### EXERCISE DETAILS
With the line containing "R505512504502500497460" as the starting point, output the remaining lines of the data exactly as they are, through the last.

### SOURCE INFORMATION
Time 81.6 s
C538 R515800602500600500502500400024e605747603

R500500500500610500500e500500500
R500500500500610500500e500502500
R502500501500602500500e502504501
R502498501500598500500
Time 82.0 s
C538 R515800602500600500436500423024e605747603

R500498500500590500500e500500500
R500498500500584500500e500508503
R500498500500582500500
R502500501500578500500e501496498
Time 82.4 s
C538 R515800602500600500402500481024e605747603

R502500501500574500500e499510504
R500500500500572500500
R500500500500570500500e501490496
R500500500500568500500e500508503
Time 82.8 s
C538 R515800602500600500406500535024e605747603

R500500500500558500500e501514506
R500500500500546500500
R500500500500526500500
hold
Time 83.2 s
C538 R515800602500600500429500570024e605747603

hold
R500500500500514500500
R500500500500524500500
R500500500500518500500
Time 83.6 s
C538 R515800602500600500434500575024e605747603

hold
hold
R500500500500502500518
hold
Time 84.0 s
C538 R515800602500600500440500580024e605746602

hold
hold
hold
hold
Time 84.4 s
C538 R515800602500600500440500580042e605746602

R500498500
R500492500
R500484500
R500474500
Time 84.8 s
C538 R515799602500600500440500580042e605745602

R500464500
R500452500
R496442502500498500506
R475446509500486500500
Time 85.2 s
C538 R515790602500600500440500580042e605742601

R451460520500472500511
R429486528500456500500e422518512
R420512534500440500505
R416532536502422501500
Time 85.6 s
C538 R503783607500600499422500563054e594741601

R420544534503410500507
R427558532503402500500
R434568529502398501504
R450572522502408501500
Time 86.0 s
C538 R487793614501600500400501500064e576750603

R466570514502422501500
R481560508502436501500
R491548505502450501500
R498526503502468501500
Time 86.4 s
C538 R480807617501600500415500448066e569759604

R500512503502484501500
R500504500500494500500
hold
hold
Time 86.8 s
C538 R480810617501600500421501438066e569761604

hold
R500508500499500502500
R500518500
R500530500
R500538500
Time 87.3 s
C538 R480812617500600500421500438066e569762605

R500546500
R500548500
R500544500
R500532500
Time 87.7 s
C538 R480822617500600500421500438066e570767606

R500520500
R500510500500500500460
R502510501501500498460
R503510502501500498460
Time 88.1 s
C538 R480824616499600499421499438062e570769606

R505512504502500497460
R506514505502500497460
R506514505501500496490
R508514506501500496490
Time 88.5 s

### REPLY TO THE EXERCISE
R505512504502500497460
R506514505502500497460
R506514505501500496490
R508514506501500496490
Time 88.5 s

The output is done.